Left join algorithm for columnar tables

Hello
I’m making custom Tables (Dict{Symbol, Vector} basically) since there seems to be no library matching my needs (columnar tables optimized for data insertions). I’m just a beginner (few days into Julia). I have a working project in q/kdb+ that calculates financial asset portfolios and positions in real time (it’s compicated). kdb+ license is too costly and I have to resort to other options. I’ve been making progress with my Table library,
however I can’t figure out how to implement fast left joins or any left joins… and I haven’t implemented keyed tables yet. Never worked with that at such low level. Do I have to use Dictionaries ? Also it seems like I can’t initialize them fast enough (in kdb+ you can just do “dict = l1 ! l2”). I’ve been able to match or exceed kdb+'s speed with everything so far (initialization, where clauses, row/column indexing with different iterables, adding tables, insertions, updates of singular column)
Please help

I think you’re looking for the package DataFrames. It has a function leftjoin, and more generally is designed to work with tabular data.

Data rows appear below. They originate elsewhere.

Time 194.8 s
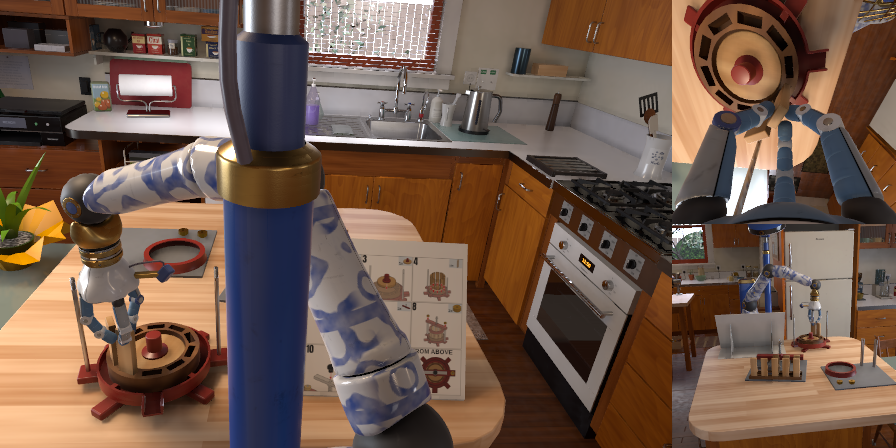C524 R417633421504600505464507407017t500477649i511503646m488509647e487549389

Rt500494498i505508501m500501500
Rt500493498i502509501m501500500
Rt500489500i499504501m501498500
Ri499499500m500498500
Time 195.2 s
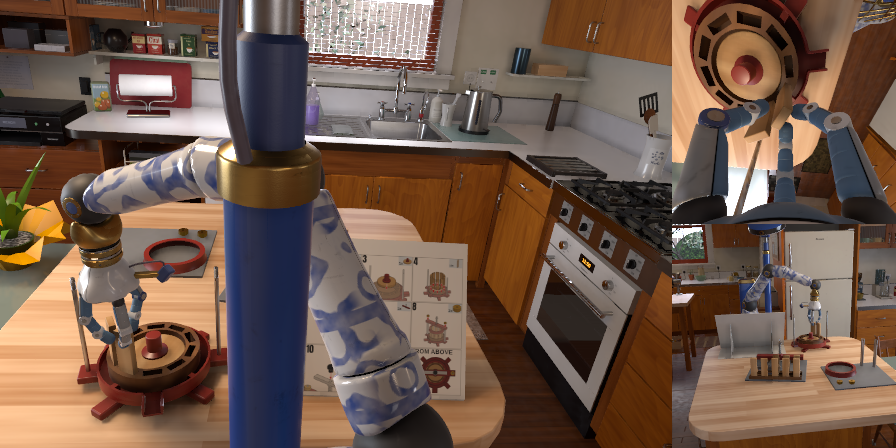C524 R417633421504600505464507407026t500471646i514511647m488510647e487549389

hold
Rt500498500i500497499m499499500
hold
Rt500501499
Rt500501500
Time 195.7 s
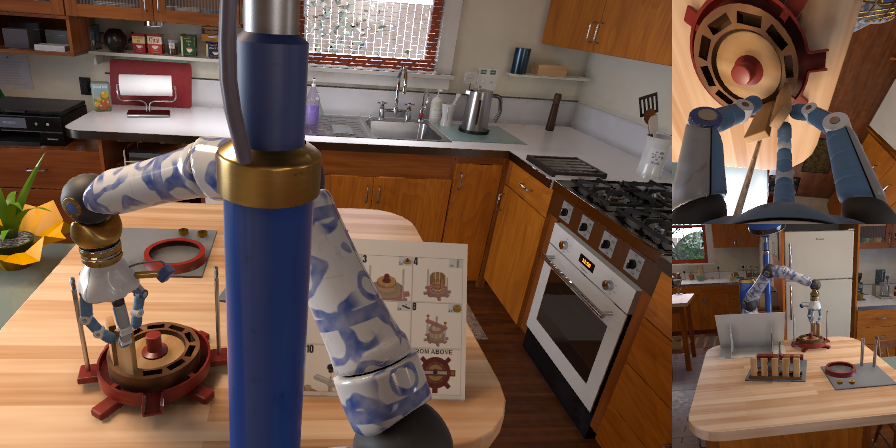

I think OPs point was quite explicitly that existing libraries don’t match their needs.

OP well done for matching kdb+ speeds on various use cases, that’s impressive.

Maybe look at Flexijoins.jl and SplitApplyCombine.jl for packages that implement left joins for general data structures.

1 Like

Thanks, I figured how to do what I want. Just as simple as findfirst in joined table’ key column(s) (predefined Vector{Tuple} with collect(zip()) in case of 2+ key columns) for each key of receiving table (seems like there’s no other way to do that quicker, and ordered joined table might improve performance with binary search)
SplitApplyCombine.jl seems useful for kdb’s “select by” statements which I’ll have to replicate as well

FlexiJoins.jl support all kind of joins – left/inner/right/outer, both equi- and nonequi- joins, by distance, by closest, etc.
The performance should be asymptotically optimal (eg, O(n + m) instead of O(n*m)), but can easily have a factor of a few compared to fully optimized implementations. There’s definitely a lot of opportunities there to improve this constant factor…

FlexiJoins.jl natively supports any Julia collection. Among collections/tables with columnar storage, I can heavily recommend StructArrays.jl. I wonder, what exactly is missing StructArrays, any specific feature that prompted you to design another columnar type?

1 Like